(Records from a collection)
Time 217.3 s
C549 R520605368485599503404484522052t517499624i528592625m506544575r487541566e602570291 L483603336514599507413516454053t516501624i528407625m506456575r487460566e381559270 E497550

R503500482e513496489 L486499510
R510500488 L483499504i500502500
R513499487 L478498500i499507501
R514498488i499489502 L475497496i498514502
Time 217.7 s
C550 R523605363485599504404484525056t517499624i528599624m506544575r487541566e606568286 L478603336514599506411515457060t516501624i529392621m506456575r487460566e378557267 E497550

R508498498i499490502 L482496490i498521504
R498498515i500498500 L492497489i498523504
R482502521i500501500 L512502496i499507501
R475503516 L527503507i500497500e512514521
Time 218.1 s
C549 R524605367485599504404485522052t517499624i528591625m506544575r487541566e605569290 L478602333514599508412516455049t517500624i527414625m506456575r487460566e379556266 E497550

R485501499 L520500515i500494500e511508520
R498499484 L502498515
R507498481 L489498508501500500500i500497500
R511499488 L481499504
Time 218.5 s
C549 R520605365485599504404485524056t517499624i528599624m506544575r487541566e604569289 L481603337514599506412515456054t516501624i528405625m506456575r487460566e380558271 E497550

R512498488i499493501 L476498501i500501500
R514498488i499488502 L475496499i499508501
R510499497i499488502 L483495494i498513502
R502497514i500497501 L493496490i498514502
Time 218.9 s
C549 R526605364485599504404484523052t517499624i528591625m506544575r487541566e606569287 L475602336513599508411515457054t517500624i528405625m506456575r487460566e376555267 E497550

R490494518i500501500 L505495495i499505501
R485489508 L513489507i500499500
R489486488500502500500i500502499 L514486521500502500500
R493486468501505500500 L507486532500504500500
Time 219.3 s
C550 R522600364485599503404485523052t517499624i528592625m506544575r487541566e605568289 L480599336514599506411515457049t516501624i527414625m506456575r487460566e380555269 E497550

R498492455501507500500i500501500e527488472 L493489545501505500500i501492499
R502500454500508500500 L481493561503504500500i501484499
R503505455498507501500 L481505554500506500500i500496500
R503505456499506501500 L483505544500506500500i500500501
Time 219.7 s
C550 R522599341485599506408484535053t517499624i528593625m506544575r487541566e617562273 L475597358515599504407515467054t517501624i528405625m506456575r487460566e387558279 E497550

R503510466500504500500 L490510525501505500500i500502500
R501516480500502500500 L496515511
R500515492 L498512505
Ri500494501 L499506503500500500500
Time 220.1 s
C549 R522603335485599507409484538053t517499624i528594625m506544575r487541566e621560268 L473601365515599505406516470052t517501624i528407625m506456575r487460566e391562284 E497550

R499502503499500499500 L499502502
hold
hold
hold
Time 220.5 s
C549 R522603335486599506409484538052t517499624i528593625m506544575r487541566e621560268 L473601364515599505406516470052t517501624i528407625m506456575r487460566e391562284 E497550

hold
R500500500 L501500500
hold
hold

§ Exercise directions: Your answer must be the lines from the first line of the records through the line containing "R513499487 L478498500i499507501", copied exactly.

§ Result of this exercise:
Time 217.3 s
C549 R520605368485599503404484522052t517499624i528592625m506544575r487541566e602570291 L483603336514599507413516454053t516501624i528407625m506456575r487460566e381559270 E497550

R503500482e513496489 L486499510
R510500488 L483499504i500502500
R513499487 L478498500i499507501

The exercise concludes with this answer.